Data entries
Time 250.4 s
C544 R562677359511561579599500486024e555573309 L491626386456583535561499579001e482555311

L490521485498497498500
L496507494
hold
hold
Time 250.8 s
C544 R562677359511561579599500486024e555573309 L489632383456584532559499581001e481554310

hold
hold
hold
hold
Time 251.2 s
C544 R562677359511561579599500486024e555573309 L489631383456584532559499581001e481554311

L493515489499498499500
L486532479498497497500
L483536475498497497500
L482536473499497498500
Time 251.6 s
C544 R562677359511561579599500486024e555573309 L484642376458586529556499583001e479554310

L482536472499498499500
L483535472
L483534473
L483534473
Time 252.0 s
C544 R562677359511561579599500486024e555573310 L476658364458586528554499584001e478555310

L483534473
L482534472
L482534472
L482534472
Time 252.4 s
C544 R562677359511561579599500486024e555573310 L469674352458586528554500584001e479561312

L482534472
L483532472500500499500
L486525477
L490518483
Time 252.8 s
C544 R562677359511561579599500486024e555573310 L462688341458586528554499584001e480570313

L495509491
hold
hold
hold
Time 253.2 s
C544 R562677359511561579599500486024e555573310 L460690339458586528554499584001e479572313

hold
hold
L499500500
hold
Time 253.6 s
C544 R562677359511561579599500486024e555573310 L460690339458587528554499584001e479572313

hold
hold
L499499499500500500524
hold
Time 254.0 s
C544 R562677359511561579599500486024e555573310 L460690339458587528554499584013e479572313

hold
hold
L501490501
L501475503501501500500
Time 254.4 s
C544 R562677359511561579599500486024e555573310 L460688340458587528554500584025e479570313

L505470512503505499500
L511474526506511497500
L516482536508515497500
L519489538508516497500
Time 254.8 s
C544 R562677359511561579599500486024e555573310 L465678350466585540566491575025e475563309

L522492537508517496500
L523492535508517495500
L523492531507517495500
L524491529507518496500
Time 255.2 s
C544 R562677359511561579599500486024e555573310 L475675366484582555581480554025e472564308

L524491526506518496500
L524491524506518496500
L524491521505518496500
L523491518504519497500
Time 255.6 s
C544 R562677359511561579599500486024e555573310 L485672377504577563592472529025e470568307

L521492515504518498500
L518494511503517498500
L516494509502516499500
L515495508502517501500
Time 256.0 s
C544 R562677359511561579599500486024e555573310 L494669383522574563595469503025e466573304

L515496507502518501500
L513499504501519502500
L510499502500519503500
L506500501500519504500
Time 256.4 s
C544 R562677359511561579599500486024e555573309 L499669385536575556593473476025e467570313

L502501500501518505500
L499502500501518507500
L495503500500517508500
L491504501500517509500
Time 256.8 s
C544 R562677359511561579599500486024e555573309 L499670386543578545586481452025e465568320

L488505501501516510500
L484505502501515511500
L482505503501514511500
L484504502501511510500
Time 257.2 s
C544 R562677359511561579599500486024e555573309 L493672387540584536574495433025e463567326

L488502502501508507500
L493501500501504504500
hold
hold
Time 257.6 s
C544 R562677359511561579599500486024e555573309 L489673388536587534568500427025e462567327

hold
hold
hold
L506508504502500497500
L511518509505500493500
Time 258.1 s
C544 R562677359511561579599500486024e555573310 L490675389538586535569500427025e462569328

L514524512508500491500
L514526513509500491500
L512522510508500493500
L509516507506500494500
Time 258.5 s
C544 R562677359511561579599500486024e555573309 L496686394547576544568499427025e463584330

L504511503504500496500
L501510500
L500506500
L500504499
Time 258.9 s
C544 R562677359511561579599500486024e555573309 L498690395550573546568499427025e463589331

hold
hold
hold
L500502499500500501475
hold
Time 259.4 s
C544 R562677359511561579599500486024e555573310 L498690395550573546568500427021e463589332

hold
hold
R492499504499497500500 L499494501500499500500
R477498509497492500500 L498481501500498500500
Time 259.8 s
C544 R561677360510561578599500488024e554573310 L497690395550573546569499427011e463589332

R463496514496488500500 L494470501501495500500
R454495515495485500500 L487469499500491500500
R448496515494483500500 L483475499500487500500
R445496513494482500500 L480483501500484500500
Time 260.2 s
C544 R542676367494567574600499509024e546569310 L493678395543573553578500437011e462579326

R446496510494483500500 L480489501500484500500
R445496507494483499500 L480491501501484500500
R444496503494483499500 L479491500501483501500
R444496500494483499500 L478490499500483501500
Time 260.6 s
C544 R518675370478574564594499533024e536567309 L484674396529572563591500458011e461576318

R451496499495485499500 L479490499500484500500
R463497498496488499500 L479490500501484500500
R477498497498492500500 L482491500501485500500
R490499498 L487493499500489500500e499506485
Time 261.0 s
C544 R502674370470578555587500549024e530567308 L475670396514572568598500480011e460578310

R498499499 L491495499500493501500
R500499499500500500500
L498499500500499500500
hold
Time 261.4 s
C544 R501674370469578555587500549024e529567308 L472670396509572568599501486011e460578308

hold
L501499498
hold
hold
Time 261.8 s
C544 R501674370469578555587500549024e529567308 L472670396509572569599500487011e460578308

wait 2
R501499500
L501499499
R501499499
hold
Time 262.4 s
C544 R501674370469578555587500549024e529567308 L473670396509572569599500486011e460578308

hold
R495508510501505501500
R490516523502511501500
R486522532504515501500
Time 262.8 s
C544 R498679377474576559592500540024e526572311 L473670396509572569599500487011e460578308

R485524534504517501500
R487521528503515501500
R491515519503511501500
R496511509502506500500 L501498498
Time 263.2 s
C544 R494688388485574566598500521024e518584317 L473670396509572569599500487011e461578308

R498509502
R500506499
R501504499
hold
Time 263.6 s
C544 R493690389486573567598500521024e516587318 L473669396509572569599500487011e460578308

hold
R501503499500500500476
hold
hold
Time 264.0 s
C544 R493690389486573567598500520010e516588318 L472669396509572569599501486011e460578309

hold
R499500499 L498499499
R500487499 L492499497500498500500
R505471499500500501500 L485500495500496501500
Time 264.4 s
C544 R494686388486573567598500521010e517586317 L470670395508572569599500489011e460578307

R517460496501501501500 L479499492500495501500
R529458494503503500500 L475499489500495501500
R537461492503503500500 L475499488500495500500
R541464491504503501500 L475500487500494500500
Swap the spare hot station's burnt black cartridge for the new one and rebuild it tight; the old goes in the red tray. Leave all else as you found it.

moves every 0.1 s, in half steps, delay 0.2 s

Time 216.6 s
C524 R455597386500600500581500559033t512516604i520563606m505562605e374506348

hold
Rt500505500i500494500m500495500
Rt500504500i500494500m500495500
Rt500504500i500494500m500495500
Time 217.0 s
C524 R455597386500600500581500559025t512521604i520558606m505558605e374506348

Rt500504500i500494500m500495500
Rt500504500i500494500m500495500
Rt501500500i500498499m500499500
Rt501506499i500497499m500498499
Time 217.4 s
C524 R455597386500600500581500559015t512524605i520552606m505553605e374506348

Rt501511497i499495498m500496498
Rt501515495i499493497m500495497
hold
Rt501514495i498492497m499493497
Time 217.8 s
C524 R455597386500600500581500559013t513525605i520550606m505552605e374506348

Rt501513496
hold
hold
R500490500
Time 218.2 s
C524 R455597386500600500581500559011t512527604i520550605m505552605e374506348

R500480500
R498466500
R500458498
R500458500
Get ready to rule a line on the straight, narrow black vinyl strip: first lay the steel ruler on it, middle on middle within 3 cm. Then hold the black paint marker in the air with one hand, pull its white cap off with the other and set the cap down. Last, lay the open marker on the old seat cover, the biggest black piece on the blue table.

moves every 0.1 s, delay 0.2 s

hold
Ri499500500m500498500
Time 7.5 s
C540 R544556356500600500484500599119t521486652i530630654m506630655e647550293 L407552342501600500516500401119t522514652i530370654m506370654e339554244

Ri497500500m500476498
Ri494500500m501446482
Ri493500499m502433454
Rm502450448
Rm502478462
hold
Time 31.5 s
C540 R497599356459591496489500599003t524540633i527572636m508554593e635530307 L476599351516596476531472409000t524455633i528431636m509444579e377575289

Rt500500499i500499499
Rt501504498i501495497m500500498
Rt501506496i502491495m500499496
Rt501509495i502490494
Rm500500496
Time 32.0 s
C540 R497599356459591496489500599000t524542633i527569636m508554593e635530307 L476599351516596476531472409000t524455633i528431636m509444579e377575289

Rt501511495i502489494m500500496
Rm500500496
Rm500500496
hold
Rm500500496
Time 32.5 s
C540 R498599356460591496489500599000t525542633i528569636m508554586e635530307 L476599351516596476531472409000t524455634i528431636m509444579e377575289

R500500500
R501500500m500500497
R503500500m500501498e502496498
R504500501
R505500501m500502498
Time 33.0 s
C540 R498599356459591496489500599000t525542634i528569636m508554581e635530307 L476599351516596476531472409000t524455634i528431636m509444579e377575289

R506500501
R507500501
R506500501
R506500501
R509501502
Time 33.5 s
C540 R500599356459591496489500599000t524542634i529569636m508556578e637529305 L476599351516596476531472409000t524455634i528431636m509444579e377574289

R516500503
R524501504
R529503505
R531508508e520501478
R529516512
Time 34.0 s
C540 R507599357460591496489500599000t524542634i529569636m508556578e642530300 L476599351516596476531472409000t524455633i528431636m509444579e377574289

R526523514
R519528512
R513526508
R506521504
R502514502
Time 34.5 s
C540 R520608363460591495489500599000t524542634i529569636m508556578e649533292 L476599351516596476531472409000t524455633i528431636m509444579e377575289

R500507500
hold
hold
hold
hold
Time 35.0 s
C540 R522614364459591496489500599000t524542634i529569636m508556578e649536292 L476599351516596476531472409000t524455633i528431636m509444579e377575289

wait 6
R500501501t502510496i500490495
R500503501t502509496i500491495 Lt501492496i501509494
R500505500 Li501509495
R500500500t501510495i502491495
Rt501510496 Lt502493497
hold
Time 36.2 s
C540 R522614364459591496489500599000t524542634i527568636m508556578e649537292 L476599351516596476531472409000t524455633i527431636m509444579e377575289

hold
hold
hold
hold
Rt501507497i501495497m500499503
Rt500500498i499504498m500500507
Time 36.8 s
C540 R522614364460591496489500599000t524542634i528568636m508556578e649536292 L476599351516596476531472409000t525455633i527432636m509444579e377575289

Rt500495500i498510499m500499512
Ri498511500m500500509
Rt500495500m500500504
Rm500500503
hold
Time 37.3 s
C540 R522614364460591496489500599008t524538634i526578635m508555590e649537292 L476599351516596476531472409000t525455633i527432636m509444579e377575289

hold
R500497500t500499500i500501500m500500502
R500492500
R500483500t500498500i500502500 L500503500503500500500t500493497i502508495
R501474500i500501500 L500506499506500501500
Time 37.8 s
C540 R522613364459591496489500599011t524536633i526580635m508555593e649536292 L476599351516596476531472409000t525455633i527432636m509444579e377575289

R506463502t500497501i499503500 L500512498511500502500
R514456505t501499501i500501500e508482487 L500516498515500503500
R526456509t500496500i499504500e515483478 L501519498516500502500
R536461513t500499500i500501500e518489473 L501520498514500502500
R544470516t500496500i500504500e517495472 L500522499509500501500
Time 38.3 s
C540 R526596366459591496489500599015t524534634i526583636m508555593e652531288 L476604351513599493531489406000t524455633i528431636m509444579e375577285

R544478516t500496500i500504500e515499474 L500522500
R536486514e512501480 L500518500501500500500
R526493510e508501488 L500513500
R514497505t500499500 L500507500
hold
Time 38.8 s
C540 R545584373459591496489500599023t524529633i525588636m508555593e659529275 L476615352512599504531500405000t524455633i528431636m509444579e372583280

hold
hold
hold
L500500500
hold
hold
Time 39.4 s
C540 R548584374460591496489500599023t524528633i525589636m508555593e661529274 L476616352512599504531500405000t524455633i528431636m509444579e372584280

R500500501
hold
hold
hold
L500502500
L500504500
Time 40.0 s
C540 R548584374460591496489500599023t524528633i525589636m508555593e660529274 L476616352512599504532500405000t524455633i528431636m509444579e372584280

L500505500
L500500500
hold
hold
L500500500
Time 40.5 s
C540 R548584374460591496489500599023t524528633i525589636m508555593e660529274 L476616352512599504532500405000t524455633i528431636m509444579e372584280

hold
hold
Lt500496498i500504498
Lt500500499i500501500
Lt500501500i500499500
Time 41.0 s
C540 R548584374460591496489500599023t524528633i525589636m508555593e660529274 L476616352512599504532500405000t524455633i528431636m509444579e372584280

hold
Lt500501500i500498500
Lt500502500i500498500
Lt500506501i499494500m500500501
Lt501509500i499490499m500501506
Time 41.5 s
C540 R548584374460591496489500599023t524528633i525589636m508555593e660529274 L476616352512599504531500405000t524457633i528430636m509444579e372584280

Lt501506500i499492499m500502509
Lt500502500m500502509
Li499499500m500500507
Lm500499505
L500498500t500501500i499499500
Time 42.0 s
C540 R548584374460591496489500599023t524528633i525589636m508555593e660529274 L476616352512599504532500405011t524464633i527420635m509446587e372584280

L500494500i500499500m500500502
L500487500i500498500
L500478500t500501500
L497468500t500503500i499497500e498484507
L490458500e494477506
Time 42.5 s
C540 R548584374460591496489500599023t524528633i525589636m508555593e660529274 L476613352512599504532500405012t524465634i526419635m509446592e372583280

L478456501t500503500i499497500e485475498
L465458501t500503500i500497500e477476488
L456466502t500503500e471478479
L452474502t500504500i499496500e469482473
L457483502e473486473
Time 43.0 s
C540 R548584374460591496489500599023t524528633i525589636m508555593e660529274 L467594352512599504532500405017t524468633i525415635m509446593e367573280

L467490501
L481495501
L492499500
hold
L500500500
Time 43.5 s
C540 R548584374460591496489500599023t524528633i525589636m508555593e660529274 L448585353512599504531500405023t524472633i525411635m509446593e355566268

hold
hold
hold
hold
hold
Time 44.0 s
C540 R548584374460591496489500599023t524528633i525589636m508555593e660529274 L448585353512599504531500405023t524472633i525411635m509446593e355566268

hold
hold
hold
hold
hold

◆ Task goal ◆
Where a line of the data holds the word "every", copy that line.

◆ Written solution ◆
moves every 0.1 s, in half steps, delay 0.2 s
moves every 0.1 s, delay 0.2 s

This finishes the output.